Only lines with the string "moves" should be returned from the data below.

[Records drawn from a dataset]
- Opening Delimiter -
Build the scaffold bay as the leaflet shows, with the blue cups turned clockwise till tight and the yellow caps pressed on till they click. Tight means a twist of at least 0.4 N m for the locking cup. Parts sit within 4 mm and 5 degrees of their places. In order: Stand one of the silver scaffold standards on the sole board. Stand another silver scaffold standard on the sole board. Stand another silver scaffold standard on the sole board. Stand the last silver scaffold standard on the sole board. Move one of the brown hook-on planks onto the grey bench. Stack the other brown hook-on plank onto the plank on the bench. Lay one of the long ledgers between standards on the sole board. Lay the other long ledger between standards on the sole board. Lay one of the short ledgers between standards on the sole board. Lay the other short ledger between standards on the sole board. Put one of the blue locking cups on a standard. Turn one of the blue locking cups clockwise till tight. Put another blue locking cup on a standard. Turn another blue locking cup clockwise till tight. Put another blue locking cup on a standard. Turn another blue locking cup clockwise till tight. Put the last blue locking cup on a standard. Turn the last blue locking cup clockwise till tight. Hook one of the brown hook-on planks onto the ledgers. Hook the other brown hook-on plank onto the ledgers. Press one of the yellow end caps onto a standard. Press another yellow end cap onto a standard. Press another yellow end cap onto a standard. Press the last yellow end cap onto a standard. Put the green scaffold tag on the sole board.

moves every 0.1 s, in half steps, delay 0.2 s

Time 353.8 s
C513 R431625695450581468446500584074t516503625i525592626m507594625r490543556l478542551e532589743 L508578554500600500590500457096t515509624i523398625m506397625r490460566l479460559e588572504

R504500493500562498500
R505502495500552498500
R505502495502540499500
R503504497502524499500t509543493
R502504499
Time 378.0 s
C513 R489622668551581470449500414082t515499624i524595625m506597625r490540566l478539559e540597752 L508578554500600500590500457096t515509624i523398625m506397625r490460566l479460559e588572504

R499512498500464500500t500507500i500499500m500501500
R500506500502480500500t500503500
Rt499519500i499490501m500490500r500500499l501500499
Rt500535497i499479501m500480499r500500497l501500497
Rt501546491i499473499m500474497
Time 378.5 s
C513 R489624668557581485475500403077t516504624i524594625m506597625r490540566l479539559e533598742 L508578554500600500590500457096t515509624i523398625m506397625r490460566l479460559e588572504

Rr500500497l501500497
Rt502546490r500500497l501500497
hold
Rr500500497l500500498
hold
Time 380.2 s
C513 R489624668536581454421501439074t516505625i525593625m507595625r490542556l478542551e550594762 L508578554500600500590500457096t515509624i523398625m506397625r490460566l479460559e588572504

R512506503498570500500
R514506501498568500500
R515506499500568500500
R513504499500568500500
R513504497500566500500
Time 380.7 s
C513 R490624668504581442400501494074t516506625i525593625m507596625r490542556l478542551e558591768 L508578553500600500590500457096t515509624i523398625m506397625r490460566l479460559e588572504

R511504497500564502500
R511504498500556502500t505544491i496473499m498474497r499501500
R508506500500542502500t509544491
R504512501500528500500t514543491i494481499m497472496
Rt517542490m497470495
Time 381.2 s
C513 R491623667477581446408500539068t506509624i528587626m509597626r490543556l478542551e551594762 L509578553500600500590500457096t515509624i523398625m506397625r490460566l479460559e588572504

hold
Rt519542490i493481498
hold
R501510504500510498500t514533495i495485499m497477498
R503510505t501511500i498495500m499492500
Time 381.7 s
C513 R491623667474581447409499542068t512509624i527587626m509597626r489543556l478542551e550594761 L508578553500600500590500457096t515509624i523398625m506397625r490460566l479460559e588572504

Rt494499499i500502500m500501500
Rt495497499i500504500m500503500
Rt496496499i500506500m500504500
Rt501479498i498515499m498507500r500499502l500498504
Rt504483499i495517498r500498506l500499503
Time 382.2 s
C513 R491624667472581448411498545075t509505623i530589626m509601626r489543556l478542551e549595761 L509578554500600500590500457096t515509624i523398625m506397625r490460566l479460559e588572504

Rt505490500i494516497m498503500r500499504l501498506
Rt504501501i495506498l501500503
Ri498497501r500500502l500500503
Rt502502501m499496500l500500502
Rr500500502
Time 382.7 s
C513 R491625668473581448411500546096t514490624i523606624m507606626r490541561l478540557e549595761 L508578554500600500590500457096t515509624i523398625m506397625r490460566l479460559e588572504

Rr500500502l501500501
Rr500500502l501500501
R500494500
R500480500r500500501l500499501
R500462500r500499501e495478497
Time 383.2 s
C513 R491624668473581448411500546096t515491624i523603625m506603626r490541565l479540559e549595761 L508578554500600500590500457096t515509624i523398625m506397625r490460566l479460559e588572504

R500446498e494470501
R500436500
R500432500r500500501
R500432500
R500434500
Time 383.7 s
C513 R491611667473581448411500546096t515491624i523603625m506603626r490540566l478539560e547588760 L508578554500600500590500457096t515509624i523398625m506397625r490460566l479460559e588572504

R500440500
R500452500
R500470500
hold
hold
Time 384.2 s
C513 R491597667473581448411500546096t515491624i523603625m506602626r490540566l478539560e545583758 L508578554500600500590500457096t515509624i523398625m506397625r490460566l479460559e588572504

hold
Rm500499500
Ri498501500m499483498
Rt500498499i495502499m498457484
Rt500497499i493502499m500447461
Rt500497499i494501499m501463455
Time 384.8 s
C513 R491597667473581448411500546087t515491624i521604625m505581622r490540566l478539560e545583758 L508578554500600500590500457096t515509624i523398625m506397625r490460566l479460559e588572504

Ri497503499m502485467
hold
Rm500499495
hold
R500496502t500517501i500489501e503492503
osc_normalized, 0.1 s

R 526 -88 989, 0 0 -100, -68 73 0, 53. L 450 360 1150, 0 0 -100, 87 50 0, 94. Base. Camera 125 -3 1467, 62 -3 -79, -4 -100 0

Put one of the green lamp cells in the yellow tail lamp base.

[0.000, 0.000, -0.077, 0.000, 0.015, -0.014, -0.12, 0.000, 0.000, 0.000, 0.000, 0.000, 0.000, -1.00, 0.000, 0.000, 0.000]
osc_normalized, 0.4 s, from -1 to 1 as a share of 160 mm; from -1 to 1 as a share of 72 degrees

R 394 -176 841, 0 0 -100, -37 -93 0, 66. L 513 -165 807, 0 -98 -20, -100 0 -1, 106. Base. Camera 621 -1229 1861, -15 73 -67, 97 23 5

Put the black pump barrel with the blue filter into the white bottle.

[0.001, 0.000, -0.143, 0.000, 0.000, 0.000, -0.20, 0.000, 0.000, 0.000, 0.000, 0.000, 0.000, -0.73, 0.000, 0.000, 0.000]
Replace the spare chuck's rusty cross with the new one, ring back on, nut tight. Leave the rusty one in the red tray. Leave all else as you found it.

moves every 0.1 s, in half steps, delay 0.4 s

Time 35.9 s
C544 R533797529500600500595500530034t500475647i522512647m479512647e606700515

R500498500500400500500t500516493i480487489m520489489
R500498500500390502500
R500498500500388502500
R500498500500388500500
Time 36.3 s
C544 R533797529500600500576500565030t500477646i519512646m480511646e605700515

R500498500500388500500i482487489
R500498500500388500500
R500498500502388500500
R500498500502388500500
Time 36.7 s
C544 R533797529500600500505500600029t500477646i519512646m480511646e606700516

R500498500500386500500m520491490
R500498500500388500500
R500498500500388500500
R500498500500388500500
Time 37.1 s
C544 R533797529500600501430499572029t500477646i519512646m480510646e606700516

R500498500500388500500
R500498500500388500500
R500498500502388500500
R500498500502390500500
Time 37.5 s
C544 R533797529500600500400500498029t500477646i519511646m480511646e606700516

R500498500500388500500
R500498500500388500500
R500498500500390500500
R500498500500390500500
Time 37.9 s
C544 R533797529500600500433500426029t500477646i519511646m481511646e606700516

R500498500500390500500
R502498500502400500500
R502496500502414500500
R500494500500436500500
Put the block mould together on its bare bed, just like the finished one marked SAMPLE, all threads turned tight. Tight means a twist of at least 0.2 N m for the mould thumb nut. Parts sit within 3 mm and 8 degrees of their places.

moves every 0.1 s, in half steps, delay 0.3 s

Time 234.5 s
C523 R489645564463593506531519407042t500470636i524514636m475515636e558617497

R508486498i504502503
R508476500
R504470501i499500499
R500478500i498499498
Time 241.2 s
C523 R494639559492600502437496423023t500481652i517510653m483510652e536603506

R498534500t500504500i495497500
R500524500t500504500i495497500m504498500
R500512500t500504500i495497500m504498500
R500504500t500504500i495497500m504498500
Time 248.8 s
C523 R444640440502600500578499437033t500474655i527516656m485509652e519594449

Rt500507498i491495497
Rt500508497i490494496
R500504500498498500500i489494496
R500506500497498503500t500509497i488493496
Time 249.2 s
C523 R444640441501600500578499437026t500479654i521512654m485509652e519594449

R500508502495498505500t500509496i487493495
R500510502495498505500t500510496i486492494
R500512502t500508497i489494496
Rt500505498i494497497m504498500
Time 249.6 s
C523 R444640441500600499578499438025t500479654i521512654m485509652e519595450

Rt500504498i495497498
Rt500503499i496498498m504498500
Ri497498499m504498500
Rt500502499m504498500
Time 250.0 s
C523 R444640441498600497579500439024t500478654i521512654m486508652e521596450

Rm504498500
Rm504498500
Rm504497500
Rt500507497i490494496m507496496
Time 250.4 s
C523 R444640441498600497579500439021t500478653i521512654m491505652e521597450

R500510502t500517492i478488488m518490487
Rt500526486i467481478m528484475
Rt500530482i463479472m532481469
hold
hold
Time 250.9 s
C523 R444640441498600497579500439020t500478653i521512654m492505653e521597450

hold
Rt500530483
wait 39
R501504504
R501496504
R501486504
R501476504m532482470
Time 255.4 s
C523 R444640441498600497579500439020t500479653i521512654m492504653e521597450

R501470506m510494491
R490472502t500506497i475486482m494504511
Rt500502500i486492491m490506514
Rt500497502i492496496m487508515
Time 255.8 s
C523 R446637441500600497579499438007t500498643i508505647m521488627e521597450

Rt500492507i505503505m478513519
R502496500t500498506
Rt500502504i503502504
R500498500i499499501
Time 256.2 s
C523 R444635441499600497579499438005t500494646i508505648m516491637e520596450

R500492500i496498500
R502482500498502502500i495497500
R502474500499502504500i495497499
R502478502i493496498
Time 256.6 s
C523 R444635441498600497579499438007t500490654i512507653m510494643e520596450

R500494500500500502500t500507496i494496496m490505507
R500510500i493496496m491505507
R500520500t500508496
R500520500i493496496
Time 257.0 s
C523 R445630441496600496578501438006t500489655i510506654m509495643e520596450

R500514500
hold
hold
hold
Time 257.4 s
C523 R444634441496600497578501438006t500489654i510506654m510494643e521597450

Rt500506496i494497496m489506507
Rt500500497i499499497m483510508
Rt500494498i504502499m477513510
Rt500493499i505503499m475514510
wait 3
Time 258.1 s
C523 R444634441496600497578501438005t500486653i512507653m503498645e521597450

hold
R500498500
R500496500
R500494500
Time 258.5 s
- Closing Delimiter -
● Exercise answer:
moves every 0.1 s, in half steps, delay 0.2 s
moves every 0.1 s, in half steps, delay 0.4 s
moves every 0.1 s, in half steps, delay 0.3 s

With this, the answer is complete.